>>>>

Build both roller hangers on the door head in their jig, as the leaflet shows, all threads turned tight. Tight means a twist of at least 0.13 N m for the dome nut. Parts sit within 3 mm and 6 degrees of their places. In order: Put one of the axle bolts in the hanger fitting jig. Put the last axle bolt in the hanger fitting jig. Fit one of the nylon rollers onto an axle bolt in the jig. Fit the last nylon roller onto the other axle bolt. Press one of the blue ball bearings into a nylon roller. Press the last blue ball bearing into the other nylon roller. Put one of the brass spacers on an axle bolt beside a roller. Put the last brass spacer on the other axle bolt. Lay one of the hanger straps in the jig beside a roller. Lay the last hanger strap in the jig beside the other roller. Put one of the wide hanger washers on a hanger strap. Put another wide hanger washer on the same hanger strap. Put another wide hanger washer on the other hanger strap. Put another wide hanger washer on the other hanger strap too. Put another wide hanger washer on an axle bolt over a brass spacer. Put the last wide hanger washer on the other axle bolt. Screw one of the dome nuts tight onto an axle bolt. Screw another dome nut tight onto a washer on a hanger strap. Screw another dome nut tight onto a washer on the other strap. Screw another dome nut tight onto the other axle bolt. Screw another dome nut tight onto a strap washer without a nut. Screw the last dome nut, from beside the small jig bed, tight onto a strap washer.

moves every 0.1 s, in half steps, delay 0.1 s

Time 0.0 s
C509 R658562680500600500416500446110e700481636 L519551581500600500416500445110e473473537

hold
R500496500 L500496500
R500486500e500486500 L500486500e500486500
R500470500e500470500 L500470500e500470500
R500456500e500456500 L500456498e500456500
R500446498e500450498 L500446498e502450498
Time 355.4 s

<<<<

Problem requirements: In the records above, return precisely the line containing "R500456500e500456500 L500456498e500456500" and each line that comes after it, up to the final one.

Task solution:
R500456500e500456500 L500456498e500456500
R500446498e500450498 L500446498e502450498
Time 355.4 s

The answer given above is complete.